“Pembentukan karakter hanya akan berhasil jika ada komunikasi terbuka antara guru, kepala sekolah, dan orang tua. Anak bukanlah pendengar yang baik, tetapi peniru yang ulung. Kalau bapaknya pegang HP, ibunya pegang HP, pasti anaknya juga begitu. Karena itu, guru dan orang tua harus hadir sebagai teladan yang terkadang menjadi sahabat atau orang tua, kadang juga mengalah,” ungkapnya.
Sadimin juga menambahkan bahwa berbagai praktik baik penerapan G7KAIH telah dilakukan sekolah di Jawa Tengah. “Di SMKN Tengaran ada program PARWALI atau parenting bersama wali murid, kolaborasi dengan pemerintah pusat dan daerah, hingga kerja sama dengan Non-Governmental Organization (NGO).

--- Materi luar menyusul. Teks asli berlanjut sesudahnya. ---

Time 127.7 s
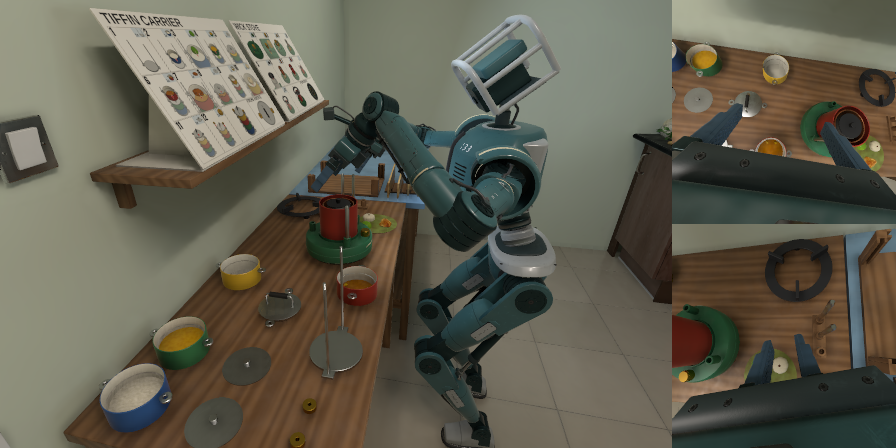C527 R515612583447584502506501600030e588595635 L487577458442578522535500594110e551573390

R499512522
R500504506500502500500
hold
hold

Sekolah tersebut juga menjalin hubungan dengan Dunia Usaha, Dunia Industri, dan Dunia Kerja (DUDIKA) serta melaksanakan program pengabdian masyarakat,” jelasnya.
Sekolah tersebut juga memiliki program khusus untuk guru dan tenaga pendidik melalui SODIGAWAI, yaitu sosialisasi disiplin pegawai sekaligus penguatan soft skill guru dan wali kelas. “Sementara untuk anak-anak, ada penanaman karakter melalui Duta Anti Tawuran, pembentukan Agen Perubahan Pelajar Pancasila, dan Duta Sekolah Berintegritas. Sekolah pun melibatkan pihak lain dalam program Koramil Goes to School, Police Goes to School, Puskesmas Goes to School, hingga Orang Tua Mengajar,” tambahnya.